Two people rise from chairs: one male, one female.

“We will use the lady,” the master of ceremonies says. “Your task, madam,” he continues as he leads her by the hand onto the stage and places her beside the secretary, “will be to call out, slowly and clearly, all the letters of the alphabet, in the correct sequence. Should the table respond at any point during your recitation, you shall pause; the gentleman shall mark down the letter you’ve just called out; then you shall recommence pronouncing all the letters, beginning once more with A. Have I made the procedure clear to both of you?”

Both gentleman and lady nod. The master of ceremonies moves back to his spot at stage right, casts a glance across the now quite populated stage-the blackboard-staffing gentleman with chalk in hand, the soporific medium behind her table, the mousey secretary at her desk and the nervous lady standing beside her-and, satisfied, instructs the lady to begin.

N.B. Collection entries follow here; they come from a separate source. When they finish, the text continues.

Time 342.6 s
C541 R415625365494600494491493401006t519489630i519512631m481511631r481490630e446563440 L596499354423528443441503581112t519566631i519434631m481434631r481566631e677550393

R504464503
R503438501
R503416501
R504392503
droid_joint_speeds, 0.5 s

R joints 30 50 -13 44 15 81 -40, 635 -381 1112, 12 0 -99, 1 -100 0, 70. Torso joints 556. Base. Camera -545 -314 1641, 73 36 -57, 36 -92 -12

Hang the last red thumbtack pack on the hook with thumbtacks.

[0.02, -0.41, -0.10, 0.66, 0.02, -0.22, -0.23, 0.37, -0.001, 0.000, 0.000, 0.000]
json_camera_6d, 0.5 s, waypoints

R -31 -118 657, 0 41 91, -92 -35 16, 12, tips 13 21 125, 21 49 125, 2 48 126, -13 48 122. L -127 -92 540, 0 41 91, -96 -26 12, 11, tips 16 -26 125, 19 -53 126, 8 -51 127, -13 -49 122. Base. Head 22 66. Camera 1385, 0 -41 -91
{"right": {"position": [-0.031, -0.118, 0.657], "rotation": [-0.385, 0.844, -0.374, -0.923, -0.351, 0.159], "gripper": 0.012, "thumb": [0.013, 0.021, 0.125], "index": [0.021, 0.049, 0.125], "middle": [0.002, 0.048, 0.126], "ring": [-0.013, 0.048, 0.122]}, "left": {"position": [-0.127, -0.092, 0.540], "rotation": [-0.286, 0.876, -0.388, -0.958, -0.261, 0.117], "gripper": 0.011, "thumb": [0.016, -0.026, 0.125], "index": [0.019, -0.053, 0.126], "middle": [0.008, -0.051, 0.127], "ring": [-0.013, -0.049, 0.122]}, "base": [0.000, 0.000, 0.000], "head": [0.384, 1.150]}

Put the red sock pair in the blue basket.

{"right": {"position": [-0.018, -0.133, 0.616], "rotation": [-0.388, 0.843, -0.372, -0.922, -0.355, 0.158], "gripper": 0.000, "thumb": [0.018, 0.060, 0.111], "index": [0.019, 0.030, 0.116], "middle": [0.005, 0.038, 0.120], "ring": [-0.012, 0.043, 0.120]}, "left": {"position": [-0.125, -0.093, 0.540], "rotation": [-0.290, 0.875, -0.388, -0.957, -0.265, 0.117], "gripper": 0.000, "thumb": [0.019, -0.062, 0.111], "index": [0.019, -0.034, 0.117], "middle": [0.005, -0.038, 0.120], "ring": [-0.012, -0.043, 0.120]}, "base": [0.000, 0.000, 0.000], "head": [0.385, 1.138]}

Blushing, she calls out:

“A, B, C, D, E, F, G…”

Serge shifts his gaze back and forth between the table and Miss Dobai. Both seem perfectly inanimate. The nervous lady moves on through the alphabet’s middle stretch:

“L, M, N, O, P, Q…”

Still nothing’s happening. When she pronounces Y though, the table top dips-unmistakeably, a clear forward tilt towards the audience, who gasp in amazement.

“Mark it down,” the master of ceremonies instructs the man at the blackboard. He does so, drawing a Y in its upper left corner. The table top tilts back until it’s even again.

“How can it do that?” Serge asks. The tingling in his blood is growing stronger. It’s not a sensation he’s experienced before; nor is it pleasant: it’s a bad type of tingling, as though he’d been injected with a mixture that was somehow not quite right.